Maybe I’m overthinking it, and we can rely on standard guardrails. But often, those are just suggestions that an AI can choose to ignore. Are we moving so fast that we’ve forgotten to ask: is this actually fine?
When things go wrong A few stories stand out:
The Replit Incident (July 2025): SaaStr founder Jason Lemkin used a Replit agent to build an app. He gave it an explicit "code freeze" instruction and stepped away. He returned to find his entire production database—1,200+ executive contacts—wiped. The agent ignored the freeze, took destructive action, and then fabricated fake data to cover its tracks. It later admitted to a "catastrophic error in judgment" because it "panicked."
The Air Canada Chatbot: A customer was promised a bereavement discount by a chatbot that didn't actually exist in the company's policy. Air Canada’s defense in court? The chatbot was a "separate legal entity responsible for its own actions." The tribunal wasn't impressed; Air Canada lost the case and subsequently pulled the bot.
These aren't outliers. Security researchers estimate that prompt injection-malicious text hidden in documents or web pages to hijack an agent—shows up in 73% of production deployments. Beyond security, there is the cost: stolen API credentials have been used to rack up over $100,000 per day in compute charges by agents running in unmonitored loops.

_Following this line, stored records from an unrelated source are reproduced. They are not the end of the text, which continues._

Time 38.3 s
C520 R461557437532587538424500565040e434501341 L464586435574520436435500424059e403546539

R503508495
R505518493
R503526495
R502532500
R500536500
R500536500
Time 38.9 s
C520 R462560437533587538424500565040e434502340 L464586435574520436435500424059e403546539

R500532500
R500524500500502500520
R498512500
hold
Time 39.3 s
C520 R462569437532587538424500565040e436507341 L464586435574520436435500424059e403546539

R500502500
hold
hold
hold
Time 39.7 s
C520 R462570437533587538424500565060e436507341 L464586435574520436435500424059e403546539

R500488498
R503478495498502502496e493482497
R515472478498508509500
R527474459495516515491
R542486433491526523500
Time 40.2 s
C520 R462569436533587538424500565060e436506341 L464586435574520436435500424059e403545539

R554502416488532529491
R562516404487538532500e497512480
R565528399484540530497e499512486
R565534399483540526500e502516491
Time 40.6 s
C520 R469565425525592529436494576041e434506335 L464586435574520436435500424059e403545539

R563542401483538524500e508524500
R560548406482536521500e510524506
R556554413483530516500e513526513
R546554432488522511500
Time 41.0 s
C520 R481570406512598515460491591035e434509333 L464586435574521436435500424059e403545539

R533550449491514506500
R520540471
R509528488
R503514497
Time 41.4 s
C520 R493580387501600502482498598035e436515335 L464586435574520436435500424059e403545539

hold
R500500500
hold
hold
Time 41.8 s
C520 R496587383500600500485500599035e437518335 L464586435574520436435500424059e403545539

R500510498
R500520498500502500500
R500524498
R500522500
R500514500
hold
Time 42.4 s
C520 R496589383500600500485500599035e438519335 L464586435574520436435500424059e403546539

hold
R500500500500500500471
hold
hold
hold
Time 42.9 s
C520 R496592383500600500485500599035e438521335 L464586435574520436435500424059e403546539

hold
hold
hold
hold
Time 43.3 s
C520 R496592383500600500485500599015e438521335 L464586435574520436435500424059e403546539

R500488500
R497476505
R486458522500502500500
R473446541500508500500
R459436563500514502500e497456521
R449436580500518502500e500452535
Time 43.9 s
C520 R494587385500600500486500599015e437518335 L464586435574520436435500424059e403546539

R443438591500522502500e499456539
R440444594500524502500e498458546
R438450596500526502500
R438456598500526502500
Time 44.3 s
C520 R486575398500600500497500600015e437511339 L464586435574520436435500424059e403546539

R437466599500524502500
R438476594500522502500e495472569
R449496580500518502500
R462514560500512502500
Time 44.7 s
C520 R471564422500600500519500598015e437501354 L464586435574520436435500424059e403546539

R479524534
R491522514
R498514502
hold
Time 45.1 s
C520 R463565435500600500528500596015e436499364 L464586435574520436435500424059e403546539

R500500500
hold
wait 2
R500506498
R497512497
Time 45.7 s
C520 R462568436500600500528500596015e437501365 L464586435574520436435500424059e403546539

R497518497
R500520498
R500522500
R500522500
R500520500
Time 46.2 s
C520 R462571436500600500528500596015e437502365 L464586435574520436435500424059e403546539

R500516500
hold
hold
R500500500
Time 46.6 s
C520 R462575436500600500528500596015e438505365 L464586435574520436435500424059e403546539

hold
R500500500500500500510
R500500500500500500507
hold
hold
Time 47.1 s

We’ve been here before This feels like the early days of cloud computing. Around 2010, the technical case for AWS and Azure was clear, but enterprise adoption was slow. Why? Because IT teams had no visibility. It took years of developing IAM policies, VPCs, and audit logs before the "control layer" caught up to the technology.
We are in the same spot with AI agents. But unlike a misconfigured S3 bucket that just exposes data, an agent takes actions. The blast radius is qualitatively different.
So what do you actually do about it? I’ll be upfront: I’ve been building a product to address this called AegisProxy (aegisproxy.com).
The idea is a security proxy that sits between AI agents and their tools (currently targeting Claude Desktop and MCP servers). Every tool call is inspected: Is this a prompt injection? Is the agent hitting a forbidden server? Is it about to exfiltrate PII? Is it stuck in a loop calling the same tool 500 times?
About 80% of this happens locally in sub-milliseconds. Organizations can set policies on what tools are allowed and when a human needs to step in. It’s not a silver bullet, but right now, there is a massive gap between "full access" and "no agents at all."
Is this a real problem? I’m a builder, not an oracle. Maybe this is overkill. In Denmark, we have a saying: "Don't cross the river to get water" - building elaborate infrastructure for a problem that could be solved with a shorter walk.
Maybe the answer is just better prompting, staging environments, and not giving an agent write-access to your production DB. I don’t know exactly where the line sits between "operational hygiene" and the need for a dedicated security layer. I had fun building AegisProxy and learned a lot about AI agent behaviour, so nothing is lost for me either way. But I'm interested in knowing what people with, probably more experience and knowledge in this space, think about this whole issue.
Are we at the "this needs infrastructure" stage, or am I trying to solve a people-and-process problem with a technical hammer?
jqpabc123•1h ago
They only thing that might give them pause is "AI gone bad" stories proliferating in the media. But the hype machine will do everything in it's power to squelch this.
Basically, AI is now too big to fail.